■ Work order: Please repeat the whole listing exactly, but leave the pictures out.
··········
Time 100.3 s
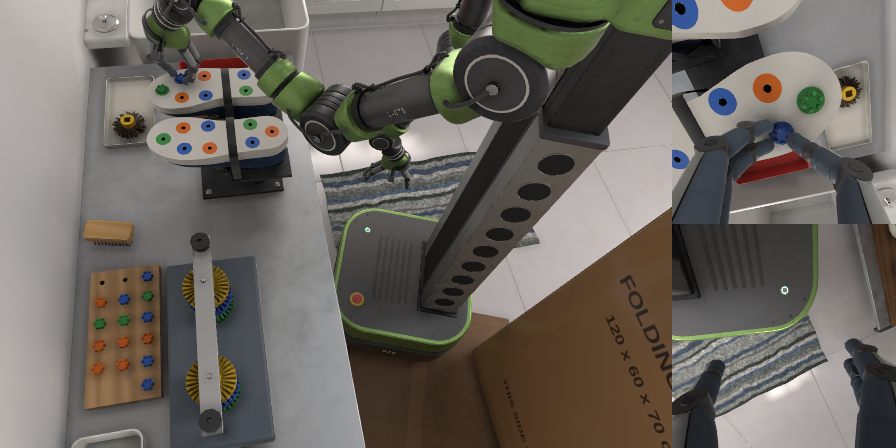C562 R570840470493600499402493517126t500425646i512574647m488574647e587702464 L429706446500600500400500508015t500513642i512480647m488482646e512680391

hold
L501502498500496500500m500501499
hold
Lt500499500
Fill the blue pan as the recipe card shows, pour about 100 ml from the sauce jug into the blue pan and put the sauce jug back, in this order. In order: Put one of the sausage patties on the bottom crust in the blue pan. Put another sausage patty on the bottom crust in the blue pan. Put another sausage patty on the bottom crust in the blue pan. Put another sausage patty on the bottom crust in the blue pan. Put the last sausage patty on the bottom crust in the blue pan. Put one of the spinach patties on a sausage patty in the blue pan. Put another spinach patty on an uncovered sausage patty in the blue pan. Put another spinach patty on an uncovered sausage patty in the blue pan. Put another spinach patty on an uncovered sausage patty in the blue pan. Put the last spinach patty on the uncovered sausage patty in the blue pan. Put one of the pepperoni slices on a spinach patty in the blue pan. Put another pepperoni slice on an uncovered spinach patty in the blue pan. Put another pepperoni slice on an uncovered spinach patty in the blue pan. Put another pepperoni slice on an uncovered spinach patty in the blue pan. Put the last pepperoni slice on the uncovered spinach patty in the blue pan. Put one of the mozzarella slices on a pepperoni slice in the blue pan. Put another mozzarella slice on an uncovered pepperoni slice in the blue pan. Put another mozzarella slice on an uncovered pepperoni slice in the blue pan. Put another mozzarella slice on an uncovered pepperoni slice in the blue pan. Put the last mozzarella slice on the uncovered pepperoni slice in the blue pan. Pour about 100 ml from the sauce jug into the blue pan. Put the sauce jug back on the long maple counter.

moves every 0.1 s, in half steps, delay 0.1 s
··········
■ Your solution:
Time 100.3 s
C562 R570840470493600499402493517126t500425646i512574647m488574647e587702464 L429706446500600500400500508015t500513642i512480647m488482646e512680391

hold
L501502498500496500500m500501499
hold
Lt500499500
Fill the blue pan as the recipe card shows, pour about 100 ml from the sauce jug into the blue pan and put the sauce jug back, in this order. In order: Put one of the sausage patties on the bottom crust in the blue pan. Put another sausage patty on the bottom crust in the blue pan. Put another sausage patty on the bottom crust in the blue pan. Put another sausage patty on the bottom crust in the blue pan. Put the last sausage patty on the bottom crust in the blue pan. Put one of the spinach patties on a sausage patty in the blue pan. Put another spinach patty on an uncovered sausage patty in the blue pan. Put another spinach patty on an uncovered sausage patty in the blue pan. Put another spinach patty on an uncovered sausage patty in the blue pan. Put the last spinach patty on the uncovered sausage patty in the blue pan. Put one of the pepperoni slices on a spinach patty in the blue pan. Put another pepperoni slice on an uncovered spinach patty in the blue pan. Put another pepperoni slice on an uncovered spinach patty in the blue pan. Put another pepperoni slice on an uncovered spinach patty in the blue pan. Put the last pepperoni slice on the uncovered spinach patty in the blue pan. Put one of the mozzarella slices on a pepperoni slice in the blue pan. Put another mozzarella slice on an uncovered pepperoni slice in the blue pan. Put another mozzarella slice on an uncovered pepperoni slice in the blue pan. Put another mozzarella slice on an uncovered pepperoni slice in the blue pan. Put the last mozzarella slice on the uncovered pepperoni slice in the blue pan. Pour about 100 ml from the sauce jug into the blue pan. Put the sauce jug back on the long maple counter.

moves every 0.1 s, in half steps, delay 0.1 s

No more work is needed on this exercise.